I refer to my holiday hut in which I have taken the greatest pleasure over the last two weeks or so. It was supposed to be just a vacational sort of thing. But I have taken to most enjoying this little time I have to get cozy and watch a good film, or two.
Last night CK rented me some more movies for the viewing, but he didn't stop there. Whilst I was cleaning my room, he bull dozed my hut and replaced it with a MANSION, in the form of a tent.
Upon the entering thus tent, I found my fav-o-rite space heater and my Anthropologie quilt awaiting my company. And when I remarked upon the foul tent smell (tents are so smelly you know) there was a spray of pumpkin spice to warm my nostrils.
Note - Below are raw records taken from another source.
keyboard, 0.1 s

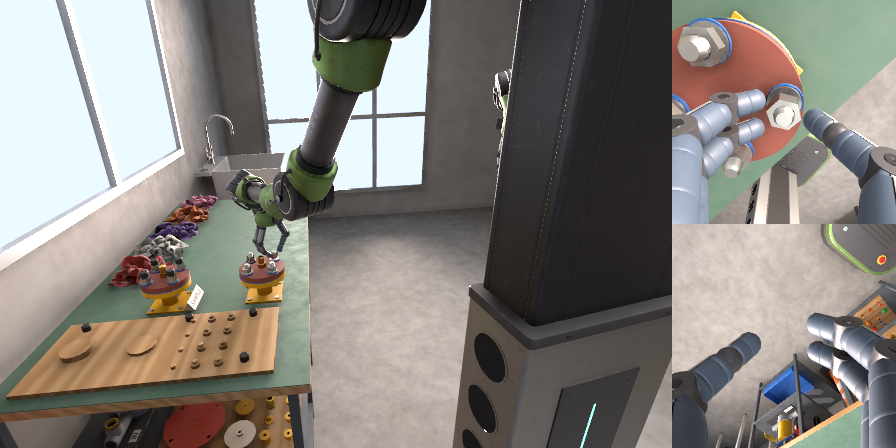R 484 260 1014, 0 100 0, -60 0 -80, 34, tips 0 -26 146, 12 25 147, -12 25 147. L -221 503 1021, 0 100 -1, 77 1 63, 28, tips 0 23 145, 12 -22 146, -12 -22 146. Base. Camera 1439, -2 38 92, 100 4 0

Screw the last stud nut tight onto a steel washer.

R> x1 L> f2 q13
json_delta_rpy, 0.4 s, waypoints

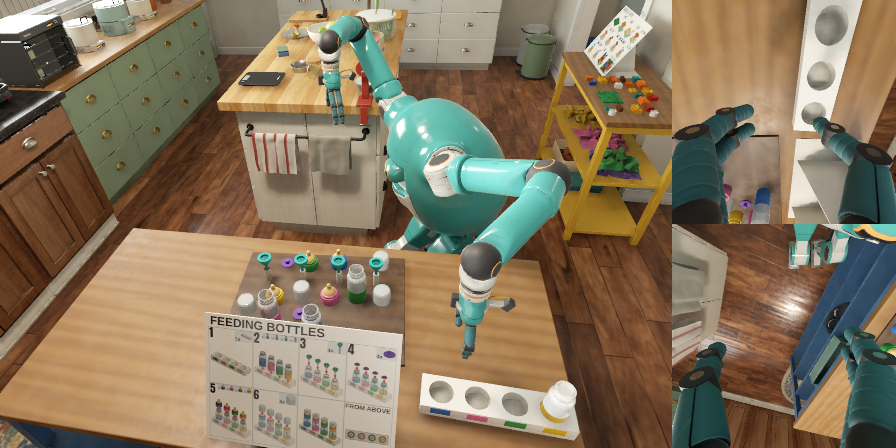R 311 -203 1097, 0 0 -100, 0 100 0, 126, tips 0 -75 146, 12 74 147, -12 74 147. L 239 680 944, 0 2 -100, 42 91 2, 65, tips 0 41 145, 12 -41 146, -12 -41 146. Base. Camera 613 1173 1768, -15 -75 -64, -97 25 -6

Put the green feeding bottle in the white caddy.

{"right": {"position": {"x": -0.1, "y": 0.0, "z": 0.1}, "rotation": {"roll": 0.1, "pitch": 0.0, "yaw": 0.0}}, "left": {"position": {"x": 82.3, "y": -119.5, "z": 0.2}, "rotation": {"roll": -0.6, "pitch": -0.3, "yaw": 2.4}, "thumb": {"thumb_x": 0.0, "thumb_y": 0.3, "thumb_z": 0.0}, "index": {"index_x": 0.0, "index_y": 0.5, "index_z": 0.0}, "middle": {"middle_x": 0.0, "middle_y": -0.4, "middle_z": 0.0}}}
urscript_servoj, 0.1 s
I started the film after Christopher had completed his FHE lesson (in the tent). Usually I talk through his entire presentation because I can't have him out-doing my lesson from the previous week. But he always gets out the Mormon Doctrine and slays me with his doctrinal intentions. Last night I imagined having a large piece of duck tape wrapped around my head and mouth so that I could guard my two cents worth. I think Christopher appreciated this.
But also, it's chocolate chip cookies! My family prefers his batch to my own, 10-0. And sometimes I am suspicious if that ratio is not the same for his company. When I walk in the door to any of my family's homes I see the look of disappointment if I am solo. One niece will stand at the window as if she could will his silhouette out of the darkness. Such denial!
So, Christopher, if you read this. Stop. Now. I can't take it anymore. What good am I when the world hath you?